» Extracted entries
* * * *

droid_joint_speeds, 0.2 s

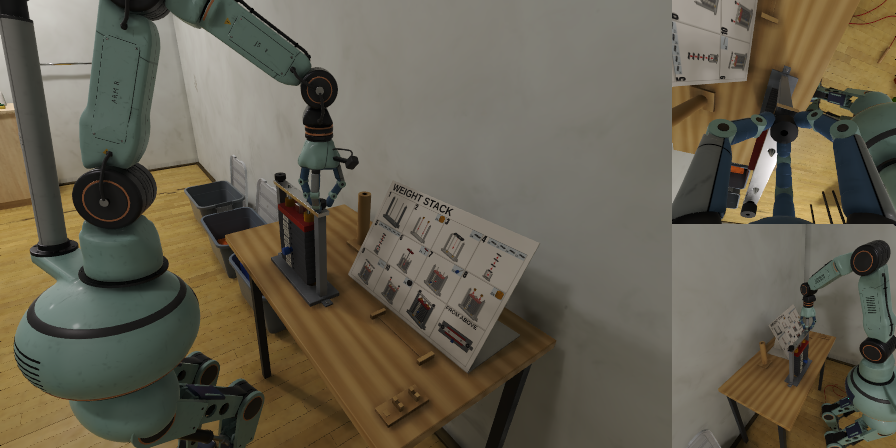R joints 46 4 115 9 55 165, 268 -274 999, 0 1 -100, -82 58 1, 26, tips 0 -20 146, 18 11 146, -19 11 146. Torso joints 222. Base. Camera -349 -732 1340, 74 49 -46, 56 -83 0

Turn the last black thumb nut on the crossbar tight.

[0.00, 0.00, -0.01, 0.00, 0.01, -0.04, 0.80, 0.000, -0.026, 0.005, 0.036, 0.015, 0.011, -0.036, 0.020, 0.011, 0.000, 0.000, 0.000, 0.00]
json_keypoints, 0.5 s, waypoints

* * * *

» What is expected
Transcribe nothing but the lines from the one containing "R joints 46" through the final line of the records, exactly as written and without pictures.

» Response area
R joints 46 4 115 9 55 165, 268 -274 999, 0 1 -100, -82 58 1, 26, tips 0 -20 146, 18 11 146, -19 11 146. Torso joints 222. Base. Camera -349 -732 1340, 74 49 -46, 56 -83 0

Turn the last black thumb nut on the crossbar tight.

[0.00, 0.00, -0.01, 0.00, 0.01, -0.04, 0.80, 0.000, -0.026, 0.005, 0.036, 0.015, 0.011, -0.036, 0.020, 0.011, 0.000, 0.000, 0.000, 0.00]
json_keypoints, 0.5 s, waypoints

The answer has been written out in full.